Context compression techniques. Summarization: compress long tool outputs into key findings before storing in conversation history. Truncation: for very long outputs, keep only the first and last sections (where key information typically appears). Deduplication: if the same tool output appears twice, keep only the first instance. Prioritization: mark critical information as "pin" to prevent it from being compressed or truncated. These techniques can reduce context usage by 40-60% without losing essential information.

Module 3: Few-Shot and Structured Output (Detailed)

Few-shot examples teach agents through demonstration rather than instruction. For agents, few-shot examples are most effective for: tool selection (showing which tool to use for which task), output formatting (showing the expected result structure), reasoning patterns (showing how to decompose specific task types), and error recovery (showing how to handle common failure modes).

Example: Tool selection few-shot:

User: Fix the failing test in tests/api/users.test.ts
Agent: I need to understand the test and the implementation.
1. read_file("tests/api/users.test.ts") - understand the test
2. read_file("src/api/users.ts") - understand the implementation
3. run_tests("tests/api/users.test.ts") - reproduce the failure
4. [analyze and fix]
5. run_tests("tests/api/users.test.ts") - verify the fix

Structured output patterns. Use JSON output for programmatic consumption of agent results.
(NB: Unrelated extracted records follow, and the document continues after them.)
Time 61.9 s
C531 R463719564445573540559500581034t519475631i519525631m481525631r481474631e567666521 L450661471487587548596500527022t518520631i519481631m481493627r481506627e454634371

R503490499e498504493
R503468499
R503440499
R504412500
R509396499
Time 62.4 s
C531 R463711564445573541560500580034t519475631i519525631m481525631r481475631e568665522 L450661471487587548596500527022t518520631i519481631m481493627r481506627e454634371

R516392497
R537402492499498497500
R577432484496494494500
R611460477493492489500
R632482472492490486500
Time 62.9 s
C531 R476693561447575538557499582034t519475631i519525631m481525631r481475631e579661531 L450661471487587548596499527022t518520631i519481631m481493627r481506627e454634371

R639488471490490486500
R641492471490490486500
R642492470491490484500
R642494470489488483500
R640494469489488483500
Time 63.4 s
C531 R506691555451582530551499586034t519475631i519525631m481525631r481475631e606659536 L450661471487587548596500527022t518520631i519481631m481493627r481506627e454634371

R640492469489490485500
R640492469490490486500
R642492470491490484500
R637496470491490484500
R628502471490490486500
The agent can output structured plans, analysis results, and change summaries. Configure in nexus.yaml: output: format: json schema: ./agent-output-schema.json. Structured output reduces parsing errors and enables automated downstream processing.

Exercises

Exercise 1: Write a system prompt for a code review agent. Include instructions for checking correctness, style, security, and performance. Test it by having the agent review a PR with known issues. Exercise 2: Create a task that requires reading 20+ files (enough to overflow a 32K context). Observe how the agent manages context. Does it summarize? Does it use memory? Exercise 3: Design a structured output schema for agent code review results. Include fields for file, issue type, severity, description, and suggested fix. Test with a real review.
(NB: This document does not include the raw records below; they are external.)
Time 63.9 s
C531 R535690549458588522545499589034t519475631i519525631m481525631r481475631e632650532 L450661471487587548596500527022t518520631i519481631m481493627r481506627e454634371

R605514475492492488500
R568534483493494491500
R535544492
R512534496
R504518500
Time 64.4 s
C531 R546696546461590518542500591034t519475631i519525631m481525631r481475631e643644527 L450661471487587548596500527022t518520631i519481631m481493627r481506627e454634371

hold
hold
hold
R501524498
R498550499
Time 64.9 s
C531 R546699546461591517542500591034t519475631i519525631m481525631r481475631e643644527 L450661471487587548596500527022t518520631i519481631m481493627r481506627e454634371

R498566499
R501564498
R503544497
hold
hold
Module 4: Prompt Versioning and Testing (Detailed)

Agent prompts evolve over time as you discover edge cases and improve instructions. Prompt versioning ensures you can track changes and roll back if needed. Nexus stores prompt history in the agent configuration. Each version is timestamped and associated with a deployment.
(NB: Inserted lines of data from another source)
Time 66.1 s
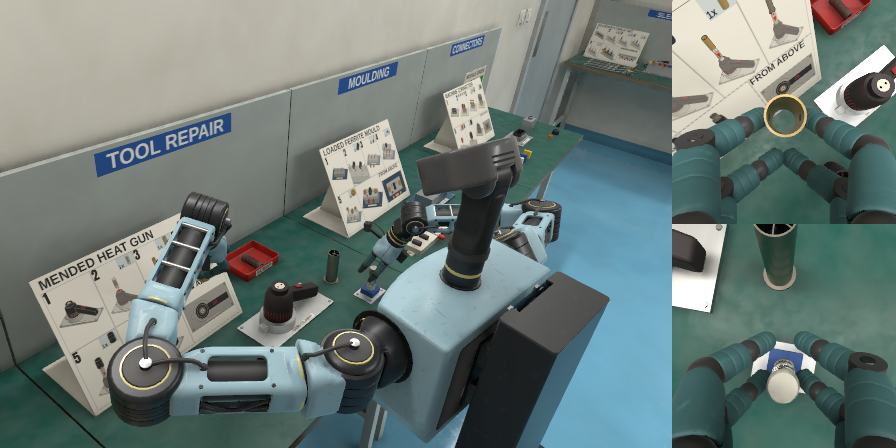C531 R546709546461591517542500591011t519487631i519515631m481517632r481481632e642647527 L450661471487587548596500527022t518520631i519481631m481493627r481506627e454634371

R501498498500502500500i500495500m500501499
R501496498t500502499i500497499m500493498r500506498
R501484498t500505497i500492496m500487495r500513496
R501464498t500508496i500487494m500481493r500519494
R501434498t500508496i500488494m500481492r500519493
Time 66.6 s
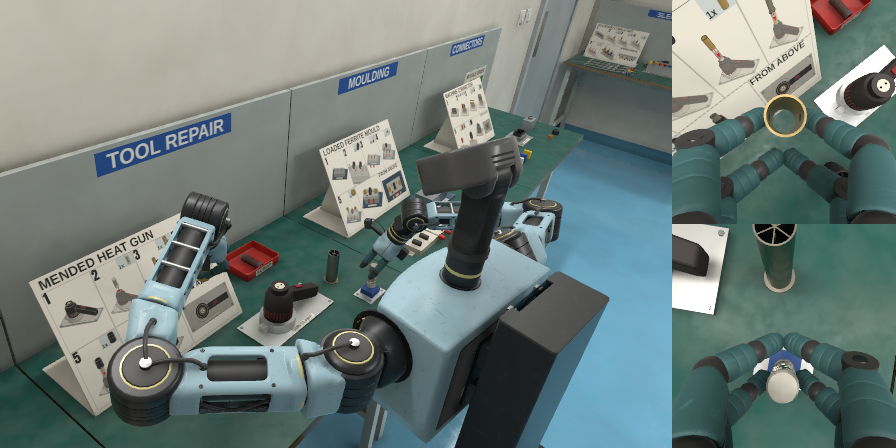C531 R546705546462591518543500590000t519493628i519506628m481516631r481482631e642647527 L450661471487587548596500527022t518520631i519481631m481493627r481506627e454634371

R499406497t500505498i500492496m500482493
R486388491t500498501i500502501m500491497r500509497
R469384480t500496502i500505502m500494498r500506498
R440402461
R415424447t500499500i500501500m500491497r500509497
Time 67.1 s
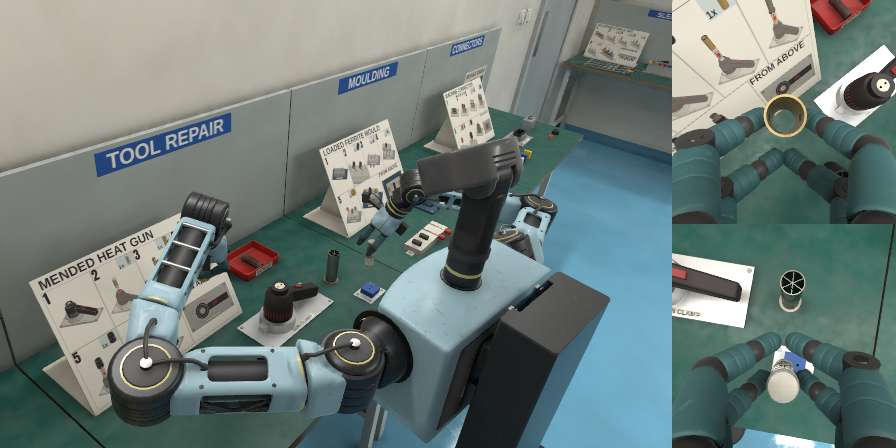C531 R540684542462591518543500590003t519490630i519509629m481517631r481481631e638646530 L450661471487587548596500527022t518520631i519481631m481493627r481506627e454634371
Prompt testing methodology. Before deploying a prompt change: (1) Run the evaluation suite with the new prompt and compare against the baseline. Key metrics: task completion rate, tool call accuracy, plan validity, and number of clarification requests. (2) Review the agent output for 5-10 representative tasks manually. Look for regressions in output quality or unexpected behavior changes. (3) Deploy to a canary agent (5% of traffic) and monitor for 30 minutes. If no regressions detected, roll out to 100%. The Nexus platform supports this workflow natively:

nexus prompt diff --agent my-agent --version v1 --version v2
nexus prompt rollback --agent my-agent --version v1

Common prompt anti-patterns. Over-specification: too many rules make the agent inflexible. Solution: prioritize rules by importance and keep the top 10. Contradictory instructions: conflicting rules confuse the agent. Solution: test prompts with a contradiction detection tool. Vague directives: "be careful" is not actionable. Solution: replace with specific behaviors: "always run tests after making changes." Missing fallbacks: the agent doesn'''t know what to do when a tool fails. Solution: always specify fallback behavior for each tool.

Module 5: Advanced Techniques (Detailed)

Dynamic prompt injection. Inject task-specific context into the system prompt at runtime. Use prompt templates with variables:

You are reviewing {{repo_name}} pull request #{{pr_number}}.
Focus areas: {{focus_areas}}.
The project uses {{tech_stack}}.

Multi-turn prompt refinement. Use the agent'''s own output to refine its prompt. After each task, the agent analyzes its performance and suggests prompt improvements. This creates a virtuous cycle of continuous improvement. Enable with: prompt: auto_refine: true in nexus.yaml.